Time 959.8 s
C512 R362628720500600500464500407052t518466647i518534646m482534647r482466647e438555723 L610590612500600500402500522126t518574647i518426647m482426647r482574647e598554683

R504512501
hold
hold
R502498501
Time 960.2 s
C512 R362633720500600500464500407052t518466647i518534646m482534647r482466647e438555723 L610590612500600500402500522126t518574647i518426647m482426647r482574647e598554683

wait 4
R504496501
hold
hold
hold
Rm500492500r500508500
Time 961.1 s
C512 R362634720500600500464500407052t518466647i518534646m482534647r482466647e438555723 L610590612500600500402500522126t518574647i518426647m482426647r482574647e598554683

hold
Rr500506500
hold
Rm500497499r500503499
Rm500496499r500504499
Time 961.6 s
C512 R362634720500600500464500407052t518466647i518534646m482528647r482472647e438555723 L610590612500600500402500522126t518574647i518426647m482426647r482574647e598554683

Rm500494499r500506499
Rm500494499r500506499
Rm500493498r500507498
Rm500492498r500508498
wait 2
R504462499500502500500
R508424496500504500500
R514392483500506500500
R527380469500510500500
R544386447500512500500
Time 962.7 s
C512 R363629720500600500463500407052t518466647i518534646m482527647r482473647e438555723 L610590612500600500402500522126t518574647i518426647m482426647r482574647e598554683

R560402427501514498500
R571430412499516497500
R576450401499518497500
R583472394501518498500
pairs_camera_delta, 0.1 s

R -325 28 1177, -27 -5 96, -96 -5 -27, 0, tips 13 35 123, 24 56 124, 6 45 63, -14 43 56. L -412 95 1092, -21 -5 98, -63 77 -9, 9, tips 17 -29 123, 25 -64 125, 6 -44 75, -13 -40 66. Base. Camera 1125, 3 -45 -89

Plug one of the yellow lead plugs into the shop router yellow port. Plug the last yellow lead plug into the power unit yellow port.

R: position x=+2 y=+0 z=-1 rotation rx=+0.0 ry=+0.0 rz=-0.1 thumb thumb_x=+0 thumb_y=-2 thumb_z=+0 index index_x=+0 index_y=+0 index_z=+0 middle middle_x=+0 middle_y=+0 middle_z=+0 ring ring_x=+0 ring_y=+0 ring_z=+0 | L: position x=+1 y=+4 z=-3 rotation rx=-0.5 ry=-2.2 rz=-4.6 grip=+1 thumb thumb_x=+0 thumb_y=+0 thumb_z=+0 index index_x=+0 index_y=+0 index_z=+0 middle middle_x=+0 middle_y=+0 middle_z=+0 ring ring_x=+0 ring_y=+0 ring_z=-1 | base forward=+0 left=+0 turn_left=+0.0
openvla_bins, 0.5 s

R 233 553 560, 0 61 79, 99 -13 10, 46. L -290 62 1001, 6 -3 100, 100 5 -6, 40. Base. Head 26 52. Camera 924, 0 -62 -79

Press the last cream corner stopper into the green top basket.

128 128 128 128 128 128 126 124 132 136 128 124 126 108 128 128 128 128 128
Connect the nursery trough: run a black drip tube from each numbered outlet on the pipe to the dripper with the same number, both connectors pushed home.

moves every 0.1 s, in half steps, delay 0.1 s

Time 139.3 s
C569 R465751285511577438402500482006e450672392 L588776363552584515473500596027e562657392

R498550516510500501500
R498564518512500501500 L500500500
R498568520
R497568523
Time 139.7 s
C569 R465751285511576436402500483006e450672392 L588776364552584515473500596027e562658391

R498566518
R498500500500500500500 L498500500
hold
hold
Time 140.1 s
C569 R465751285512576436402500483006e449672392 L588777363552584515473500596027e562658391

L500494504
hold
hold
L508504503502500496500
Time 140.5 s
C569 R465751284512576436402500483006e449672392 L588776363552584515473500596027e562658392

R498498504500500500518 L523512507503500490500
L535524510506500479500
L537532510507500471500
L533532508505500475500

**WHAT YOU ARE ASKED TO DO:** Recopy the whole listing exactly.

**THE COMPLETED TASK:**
Time 959.8 s
C512 R362628720500600500464500407052t518466647i518534646m482534647r482466647e438555723 L610590612500600500402500522126t518574647i518426647m482426647r482574647e598554683

R504512501
hold
hold
R502498501
Time 960.2 s
C512 R362633720500600500464500407052t518466647i518534646m482534647r482466647e438555723 L610590612500600500402500522126t518574647i518426647m482426647r482574647e598554683

wait 4
R504496501
hold
hold
hold
Rm500492500r500508500
Time 961.1 s
C512 R362634720500600500464500407052t518466647i518534646m482534647r482466647e438555723 L610590612500600500402500522126t518574647i518426647m482426647r482574647e598554683

hold
Rr500506500
hold
Rm500497499r500503499
Rm500496499r500504499
Time 961.6 s
C512 R362634720500600500464500407052t518466647i518534646m482528647r482472647e438555723 L610590612500600500402500522126t518574647i518426647m482426647r482574647e598554683

Rm500494499r500506499
Rm500494499r500506499
Rm500493498r500507498
Rm500492498r500508498
wait 2
R504462499500502500500
R508424496500504500500
R514392483500506500500
R527380469500510500500
R544386447500512500500
Time 962.7 s
C512 R363629720500600500463500407052t518466647i518534646m482527647r482473647e438555723 L610590612500600500402500522126t518574647i518426647m482426647r482574647e598554683

R560402427501514498500
R571430412499516497500
R576450401499518497500
R583472394501518498500
pairs_camera_delta, 0.1 s

R -325 28 1177, -27 -5 96, -96 -5 -27, 0, tips 13 35 123, 24 56 124, 6 45 63, -14 43 56. L -412 95 1092, -21 -5 98, -63 77 -9, 9, tips 17 -29 123, 25 -64 125, 6 -44 75, -13 -40 66. Base. Camera 1125, 3 -45 -89

Plug one of the yellow lead plugs into the shop router yellow port. Plug the last yellow lead plug into the power unit yellow port.

R: position x=+2 y=+0 z=-1 rotation rx=+0.0 ry=+0.0 rz=-0.1 thumb thumb_x=+0 thumb_y=-2 thumb_z=+0 index index_x=+0 index_y=+0 index_z=+0 middle middle_x=+0 middle_y=+0 middle_z=+0 ring ring_x=+0 ring_y=+0 ring_z=+0 | L: position x=+1 y=+4 z=-3 rotation rx=-0.5 ry=-2.2 rz=-4.6 grip=+1 thumb thumb_x=+0 thumb_y=+0 thumb_z=+0 index index_x=+0 index_y=+0 index_z=+0 middle middle_x=+0 middle_y=+0 middle_z=+0 ring ring_x=+0 ring_y=+0 ring_z=-1 | base forward=+0 left=+0 turn_left=+0.0
openvla_bins, 0.5 s

R 233 553 560, 0 61 79, 99 -13 10, 46. L -290 62 1001, 6 -3 100, 100 5 -6, 40. Base. Head 26 52. Camera 924, 0 -62 -79

Press the last cream corner stopper into the green top basket.

128 128 128 128 128 128 126 124 132 136 128 124 126 108 128 128 128 128 128
Connect the nursery trough: run a black drip tube from each numbered outlet on the pipe to the dripper with the same number, both connectors pushed home.

moves every 0.1 s, in half steps, delay 0.1 s

Time 139.3 s
C569 R465751285511577438402500482006e450672392 L588776363552584515473500596027e562657392

R498550516510500501500
R498564518512500501500 L500500500
R498568520
R497568523
Time 139.7 s
C569 R465751285511576436402500483006e450672392 L588776364552584515473500596027e562658391

R498566518
R498500500500500500500 L498500500
hold
hold
Time 140.1 s
C569 R465751285512576436402500483006e449672392 L588777363552584515473500596027e562658391

L500494504
hold
hold
L508504503502500496500
Time 140.5 s
C569 R465751284512576436402500483006e449672392 L588776363552584515473500596027e562658392

R498498504500500500518 L523512507503500490500
L535524510506500479500
L537532510507500471500
L533532508505500475500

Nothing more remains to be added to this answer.